Report: Netanyahu suggested to US that Arab Israeli towns be placed in Palestine
American and Israeli officials involved in talks tell Haaretz that PM framed redrawing of borders as compensation to Palestinians for annexation of settlements
The controversial suggestion in the US peace plan of redrawing Israel’s borders to see multiple Arab towns included in the future Palestinian state was proposed to Washington by Prime Minister Benjamin Netanyahu, according to a report Tuesday.
The Haaretz news site reported that Netanyahu first raised the issue in 2017 during one of senior White House adviser Jared Kushner’s first official visits to Israel. It cited Israeli and American officials involved in contacts over the proposal.
They said Netanyahu framed the idea as territorial compensation to the Palestinians for the annexation of Israeli settlements under the plan.
On Sunday, senior officials in the Prime Minister’s Office speaking to Channel 12 news dismissed any notion of Arab towns in the so-called Triangle area changing hands, and seemed to indicate the idea had come from the US, rather than Israel.
The Triangle is an area southeast of Haifa, near the Palestinian West Bank city of Jenin, which includes 14 towns and villages where more than 260,000 Arab Israelis live. Residents of those areas have protested against the idea that they may one day be redefined as living in a new Palestinian state.
The peace plan said it “contemplates the possibility, subject to agreement of the parties, that the borders of Israel will be redrawn such that the Triangle communities become part of the State of Palestine.
“These communities, which largely self-identify as Palestinian, were originally designated to fall under Jordanian control during the negotiations of the Armistice Line of 1949, but ultimately were retained by Israel for military reasons that have since been mitigated,” the proposal said.
The Trump plan suggestion does not advocate the physical relocation of Triangle residents. Instead, it would change the status of their communities, making them a Palestinian enclave, cut off from the neighboring West Bank by an Israeli barrier erected during the bloody Second Intifada in the early 2000s.
Officials in the PMO told Channel 12 the idea mentioned in the Trump plan is unrealistic because it requires agreement by all sides.
The officials, who were not identified in the Channel 12 report, said the citizenship transfer is not critical for the Trump plan and was only included because US researchers had conducted a survey that found the notion was popular in Israel, presumably among the Jewish population. Another reason for its inclusion, the officials suggested, was to win support from hawkish Yisrael Beytenu leader Avigdor Liberman who has long advocated for such adjustments in any peace deal with the Palestinians.
US President Donald Trump unveiled his long-awaited peace plan last week in Washington. Netanyahu, who stood alongside Trump in the White House during the roll-out, immediately indicated his support for the plan, but the Palestinian leadership emphatically rejected the proposal.

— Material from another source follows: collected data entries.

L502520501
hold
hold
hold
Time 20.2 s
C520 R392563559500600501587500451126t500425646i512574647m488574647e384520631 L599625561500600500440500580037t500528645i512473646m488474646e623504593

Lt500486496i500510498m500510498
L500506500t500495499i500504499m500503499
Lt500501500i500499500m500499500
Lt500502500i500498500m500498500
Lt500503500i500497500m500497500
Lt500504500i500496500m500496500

While the plan contains many aspects that appeal to the right wing of the Israeli political spectrum — in particular the extension of Israeli sovereignty to West Bank settlements, and the maintenance of overall Israeli security control everywhere to the west of the Jordan border — it also lays the path for the establishment of a Palestinian state.
Joint List leader MK Ayman Odeh responded to the Channel 12 report by tweeting: “Netanyahu was worried that the transfer clause will encourage [Arab] voters [to go to the polls] so he gave in,” and walked back his support.
“He is again proving that nothing scares him more than the Arabs in the voting booth,” Odeh wrote. Netanyahu has been accused in the past of trying to repress the Arab vote through scare tactics.
On Saturday, hundreds of Arab Israelis demonstrated in northern Israel against the so-called transfer clause in the the US peace plan.
Locals fear that as citizens of a Palestinian state they would lose the benefits of Israel’s thriving economy, its health and welfare system, and the freedom to enter Israel, where many of their relatives have lived since before the creation of the Jewish state in 1948.
On Saturday, Liberman praised the Trump plan’s Triangle proposition, saying he was thrilled that the White House was prepared to adopt a policy he has long advocated.
Trump’s plan grants Israel much of what it has sought in decades of international diplomacy, namely control over Jerusalem as its “undivided” capital, rather than a city to share with the Palestinians, who would have the capital of their future state in a suburb of the city — without the coveted Old City and surrounding neighborhoods. The plan also rules out the return of Palestinian refugees to Israeli territory and envisions all West Bank settlements coming under full Israeli sovereignty.
On Saturday the 22-member Arab League of Nations unanimously rejected the Trump plan, saying it was unfair to the Palestinians.